A Smart Critique of the Public Plan (Sort Of)
Last night, I argued that it was long past time for the debate over the public plan to get specific. In response, longtime commenter Wisewon -- who doesn't seem to be commenting much on the new site -- e-mailed his take. Wisewon has been in the industry a long time, and though I don't always agree with his perspective, I've long since learned to heed it. I wouldn't necessarily term what he's written an argument against the public plan. But it's certainly an argument against the public plan as a panacea of any sort. And it deserves to be read in full. His e-mail follows:
For some reason, there doesn't seem to be anyone on the right (not that I am, but I don't support single-payer as you know) that can articulate a policy-oriented opposition to a public option, so here goes:
What's to fear about a market dominated by a public plan and/or single payer? Generally, because its a health care version of fool's gold. No one doubts that in the short-run, over a 5 year period or so, that a strong public plan/single payer could extract significant price concessions from providers and suppliers that would allow for lower premiums. A 15 to 20% difference compared to private plans is clearly feasible and subsequent projections over 100 million people switching to a public plan seem possible.
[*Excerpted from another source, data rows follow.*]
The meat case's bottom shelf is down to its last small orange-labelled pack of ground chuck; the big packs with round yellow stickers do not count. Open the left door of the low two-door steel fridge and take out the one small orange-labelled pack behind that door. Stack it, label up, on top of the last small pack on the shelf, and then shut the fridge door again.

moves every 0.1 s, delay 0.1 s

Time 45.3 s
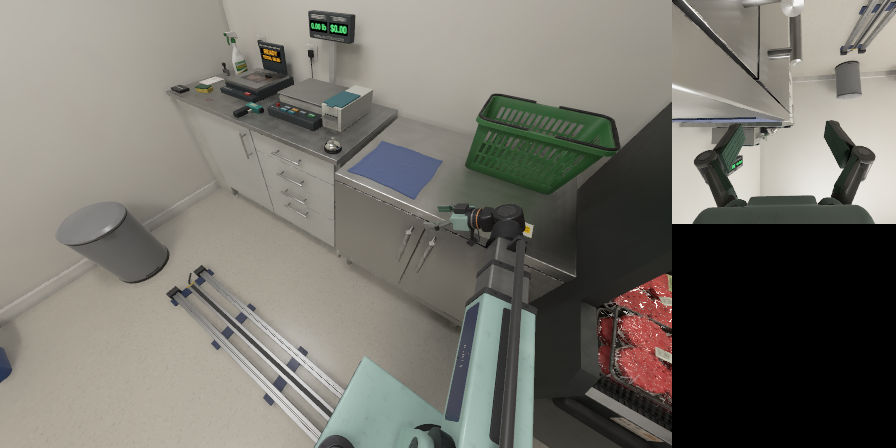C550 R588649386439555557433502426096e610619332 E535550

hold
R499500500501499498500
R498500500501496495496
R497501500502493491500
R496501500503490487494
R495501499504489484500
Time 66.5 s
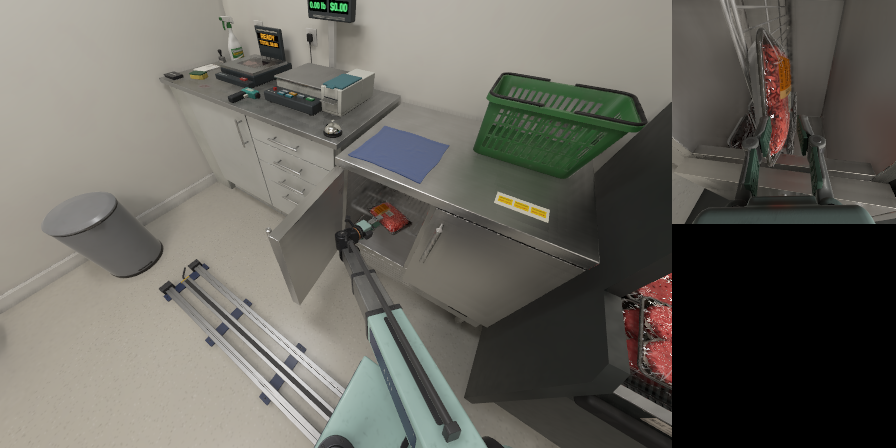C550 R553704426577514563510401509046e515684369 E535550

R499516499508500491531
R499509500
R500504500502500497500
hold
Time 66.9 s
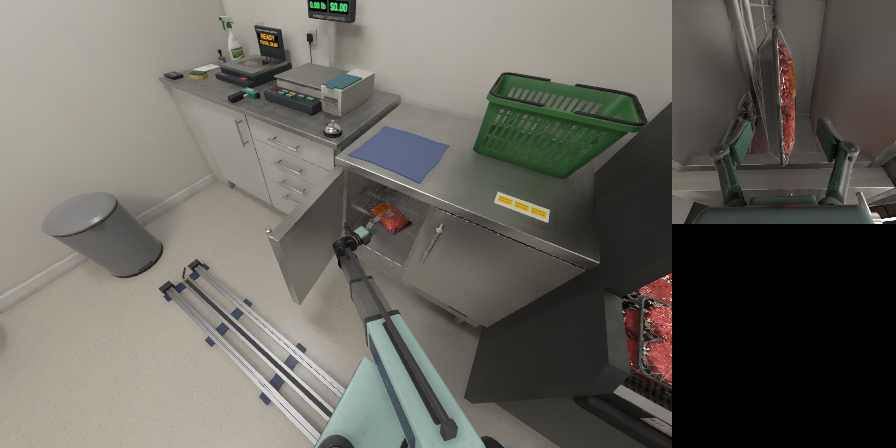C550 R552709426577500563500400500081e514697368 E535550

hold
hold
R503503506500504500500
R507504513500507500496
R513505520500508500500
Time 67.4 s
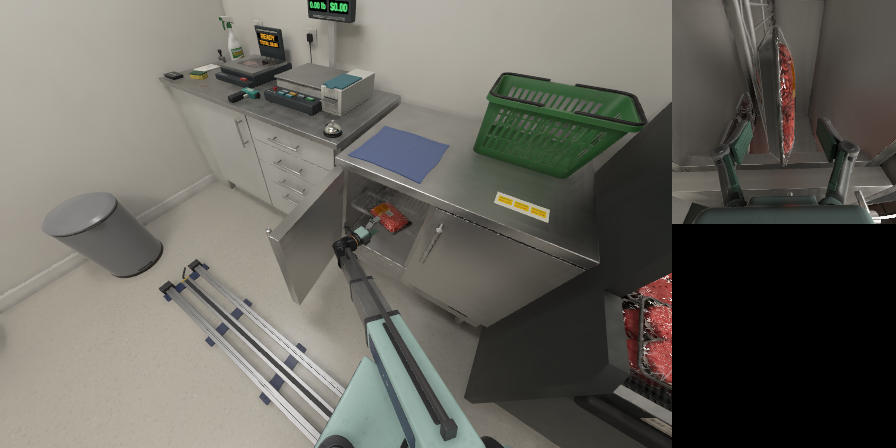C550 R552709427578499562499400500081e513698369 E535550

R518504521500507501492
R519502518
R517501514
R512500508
But there are a number of issues.
1. The price concessions may not be sustainable. There are real questions about the sufficiency of Medicare rates, and once a majority shifts away from private insurance plans, providers will no longer be able to cost-shift to meet overall financial requirements-- hospitals in particular. This isn't a theoretical concern. The Balanced Budget Act in '97 overshot Medicare cuts to hospitals, some of which were revised at the end of the Clinton Administration when hospitals were truly bleeding red. If the same follows here, then that 15-20% difference in premiums may be really like 5-10% after the resulting course correction and people may then prefer a private plan-- but at that point most insurance companies would be out of business. As the current negotiations on capitalizing a public option demonstrate, starting up a private insurance plan isn't so easy, particularly if government has close to 300 million lives covered at that point.
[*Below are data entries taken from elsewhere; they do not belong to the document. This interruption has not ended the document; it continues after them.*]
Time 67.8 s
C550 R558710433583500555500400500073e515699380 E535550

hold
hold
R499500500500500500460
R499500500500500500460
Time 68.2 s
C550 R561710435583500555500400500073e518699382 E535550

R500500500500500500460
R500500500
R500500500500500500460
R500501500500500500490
2. More importantly, price concessions don't solve our health care cost problems. Cost growth, where Orszag is rightly focused, is not due to annual price inflation, but rather volume inflation. So while a public plan/single payer may extract 15-20% in price discounts, its a one-time savings-- one that will be eaten up by volume inflation in 2 to 3 years. So the federal government can use its leverage on prices, but its unclear if it can address the core problem of volume utilization. Its been great to hear the core issues actually being discussed in public sphere for the first time-- Wennberg/Dartmouth, pay-for-performance (quality not quantity), and even workforce issues and end-of-life care. However, while the problems have been discussed, folks in DC are loathe to offer up any real solutions here-- with one exception (MedPac) that I'll address in a moment. The government's inability to address any of the core issues involved in cost growth is fully illustrated by Medicare's close-to-complete inability to address these issues historically. On the flip side, while the private market can't extract the price discounts of Medicare, it has been fairly innovative in control utilization. HMOs had great success in the mid-90's, only to be thwarted by a public that demanded more services at greater cost. After another decade, the public may be more receptive to HMO-like controls if they could be confident that quality of insurance plans can be maintained (a clear oversight role for the proposed Exchange).
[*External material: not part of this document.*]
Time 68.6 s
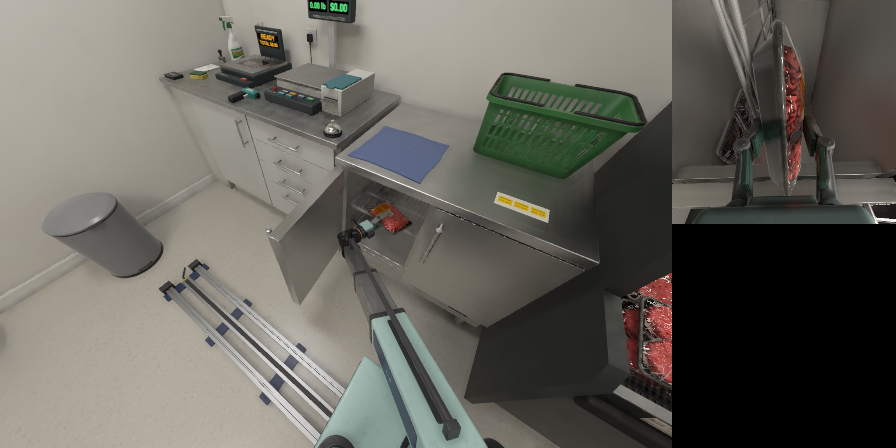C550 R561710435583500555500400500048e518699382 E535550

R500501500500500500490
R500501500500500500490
3. So, MedPac. Its a real solution to the concern that a government system cannot control costs if its governance is tied to the political process. Its an honest policy fix, and am frankly impressed that Obama has been willing to make himself politically vulnerable by offering it up. But in terms of what the Snowes of the world fear -- this is part of it as well. A MedPac with authority to make changes to our health care system, when its independent and not tied to the political process, gives Americans little opportunity to shape our system as it desires. For something that is as personal and important as health care, and as broad in terms of sheer size (roughly 20% of the economy), its hard to swallow a system that gives Americans such as small voice. A heavily regulated system that forces insurance companies to compete on our terms-- quality and cost, not cherry-picking ability--gives people the ability to make their own health-care tradeoffs and allows for multiple paths of health system reform (market-driven fixes working together with policy improvement) when there are no real clear solutions to our problems. No question that its messier and more difficult, but it gives people more of a voice. Just like democracy itself. A benevolent dictatorship but has some clear advantages, but we choose to give people a voice in choosing our path-- even when that choice was re-electing Bush-- because in the long-run the voices of all Americans are smarter than a benevolent dictatorship. An independent, unelected MedPac is just like a benevolent dictactorship. Health care isn't some esoteric issue like fiscal policy. Its core to everyone's life, and Americans want and deserve a say in their health care tradeoffs.